Hydrological droughts are associated more with the effects of periods of precipitation shortfall on surface or subsurface water supply (i.e., streamflow, reservoir and lake levels, groundwater) than with precipitation shortfalls directly (Dracup et al., 1980; Klemes, 1987). Hydrological droughts are usually out of phase or lag the occurrence of meteorological and agricultural droughts. Meteorological droughts result from precipitation deficiencies; agricultural droughts are largely the result of soil moisture deficiencies. More time elapses before precipitation deficiencies are detected in other components of the hydrological system (e.g., reservoirs, groundwater). As a result, impacts from hydrological drought are out of phase with those in other economic sectors. Water in hydrological storage systems (e.g., reservoirs, rivers) is often used for multiple and competing purposes (e.g., power generation, flood control, irrigation, recreation), further complicating the sequence and quantification of impacts. Competition for water in these storage systems escalates during drought, and conflicts between water users increase significantly. For example, changing water-use patterns and the series of drought years that occurred in the Missouri River basin between 1987 and 1992 resulted in significant conflicts between upstream and downstream water users.
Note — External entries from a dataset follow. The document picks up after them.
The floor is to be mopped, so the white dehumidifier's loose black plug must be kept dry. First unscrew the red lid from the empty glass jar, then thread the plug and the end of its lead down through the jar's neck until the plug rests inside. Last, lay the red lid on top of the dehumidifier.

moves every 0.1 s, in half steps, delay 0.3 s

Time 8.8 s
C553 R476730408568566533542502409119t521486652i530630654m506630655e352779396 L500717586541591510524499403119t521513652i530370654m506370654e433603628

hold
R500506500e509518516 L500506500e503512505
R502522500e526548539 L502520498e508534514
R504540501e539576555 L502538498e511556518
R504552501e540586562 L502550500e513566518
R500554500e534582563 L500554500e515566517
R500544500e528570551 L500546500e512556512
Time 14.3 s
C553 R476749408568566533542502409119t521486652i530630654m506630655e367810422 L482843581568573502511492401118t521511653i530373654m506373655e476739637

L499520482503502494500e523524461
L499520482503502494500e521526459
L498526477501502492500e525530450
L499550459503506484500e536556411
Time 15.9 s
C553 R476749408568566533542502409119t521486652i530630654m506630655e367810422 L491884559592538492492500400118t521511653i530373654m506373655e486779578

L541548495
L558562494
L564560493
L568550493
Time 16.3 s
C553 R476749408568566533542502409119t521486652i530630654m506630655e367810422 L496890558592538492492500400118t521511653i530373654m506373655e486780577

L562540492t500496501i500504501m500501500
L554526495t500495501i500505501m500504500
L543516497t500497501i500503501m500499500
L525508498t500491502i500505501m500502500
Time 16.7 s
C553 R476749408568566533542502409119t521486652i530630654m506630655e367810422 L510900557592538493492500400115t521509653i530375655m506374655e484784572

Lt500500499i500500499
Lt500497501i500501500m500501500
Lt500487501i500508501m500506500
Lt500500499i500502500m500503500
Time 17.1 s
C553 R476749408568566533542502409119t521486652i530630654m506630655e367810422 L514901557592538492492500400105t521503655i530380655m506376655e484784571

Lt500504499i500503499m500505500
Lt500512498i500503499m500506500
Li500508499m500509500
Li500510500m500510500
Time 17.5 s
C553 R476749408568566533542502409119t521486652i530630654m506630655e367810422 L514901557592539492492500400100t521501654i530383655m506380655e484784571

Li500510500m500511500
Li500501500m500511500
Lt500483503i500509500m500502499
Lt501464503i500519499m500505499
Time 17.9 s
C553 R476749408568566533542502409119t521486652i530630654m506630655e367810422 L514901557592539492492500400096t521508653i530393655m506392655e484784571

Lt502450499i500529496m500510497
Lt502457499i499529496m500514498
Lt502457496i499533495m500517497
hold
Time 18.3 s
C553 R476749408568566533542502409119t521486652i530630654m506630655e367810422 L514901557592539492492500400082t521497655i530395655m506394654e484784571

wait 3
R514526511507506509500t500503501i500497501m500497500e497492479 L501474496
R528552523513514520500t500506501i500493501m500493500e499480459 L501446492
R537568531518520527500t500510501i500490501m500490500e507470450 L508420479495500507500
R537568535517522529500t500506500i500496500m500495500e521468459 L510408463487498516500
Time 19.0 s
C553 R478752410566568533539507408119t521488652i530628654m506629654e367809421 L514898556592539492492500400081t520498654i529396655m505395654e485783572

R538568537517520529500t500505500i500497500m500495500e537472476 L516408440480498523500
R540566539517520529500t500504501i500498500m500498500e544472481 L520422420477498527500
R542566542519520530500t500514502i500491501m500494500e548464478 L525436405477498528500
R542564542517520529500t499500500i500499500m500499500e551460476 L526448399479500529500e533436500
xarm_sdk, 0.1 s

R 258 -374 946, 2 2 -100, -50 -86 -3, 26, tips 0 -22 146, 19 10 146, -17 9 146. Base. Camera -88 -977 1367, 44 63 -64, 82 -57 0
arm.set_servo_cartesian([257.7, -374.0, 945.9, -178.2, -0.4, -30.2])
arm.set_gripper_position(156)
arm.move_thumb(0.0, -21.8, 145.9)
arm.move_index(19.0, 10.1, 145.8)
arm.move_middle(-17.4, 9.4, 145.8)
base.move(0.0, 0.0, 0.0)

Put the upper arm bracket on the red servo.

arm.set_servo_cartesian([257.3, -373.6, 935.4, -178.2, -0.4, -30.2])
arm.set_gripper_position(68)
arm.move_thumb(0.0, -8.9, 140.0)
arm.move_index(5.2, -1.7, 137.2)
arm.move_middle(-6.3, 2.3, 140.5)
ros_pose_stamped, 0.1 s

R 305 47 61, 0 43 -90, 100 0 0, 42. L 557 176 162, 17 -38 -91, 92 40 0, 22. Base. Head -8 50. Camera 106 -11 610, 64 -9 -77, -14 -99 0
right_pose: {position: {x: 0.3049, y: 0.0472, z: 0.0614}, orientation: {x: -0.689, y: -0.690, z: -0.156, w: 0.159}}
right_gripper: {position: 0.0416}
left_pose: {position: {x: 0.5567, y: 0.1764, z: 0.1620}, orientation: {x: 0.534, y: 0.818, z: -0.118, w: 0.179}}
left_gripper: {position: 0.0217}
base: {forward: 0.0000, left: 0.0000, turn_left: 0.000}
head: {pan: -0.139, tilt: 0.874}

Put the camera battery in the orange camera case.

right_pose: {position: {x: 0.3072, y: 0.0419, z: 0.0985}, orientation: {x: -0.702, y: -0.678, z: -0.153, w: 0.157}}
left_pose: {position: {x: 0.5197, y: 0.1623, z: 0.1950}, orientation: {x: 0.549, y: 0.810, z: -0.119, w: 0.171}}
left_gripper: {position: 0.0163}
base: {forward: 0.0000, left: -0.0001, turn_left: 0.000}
Finally, socioeconomic drought associates the supply and demand of some economic good or service with elements of meteorological, hydrological, and agricultural drought. For example, the supply of some economic good (e.g., water, hay, hydroelectric power) is highly sensitive to the vagaries of weather. In most instances, the demand for that good is increasing as a result of increasing population and/or per capita consumption. Therefore, drought could be defined as occurring when the demand for that good exceeds supply as a result of a weather-related supply shortfall (Sandford, 1979). This concept of drought supports the strong symbiosis that exists between drought and human activities. Thus, the incidence of drought could increase because of a change in the frequency of the physical event, a change in societal vulnerability to water shortages, or both. For example, poor land-use practices such as overgrazing can decrease animal carrying capacity and increase soil erosion, which exacerbates the impacts of and vulnerability to future droughts. Overdrafts of groundwater, such as have been occurring in the southern portions of the Ogallala aquifer, will affect future vulnerability to drought in the Great Plains since access to groundwater is a primary adaptive strategy employed to alleviate the effects of drought.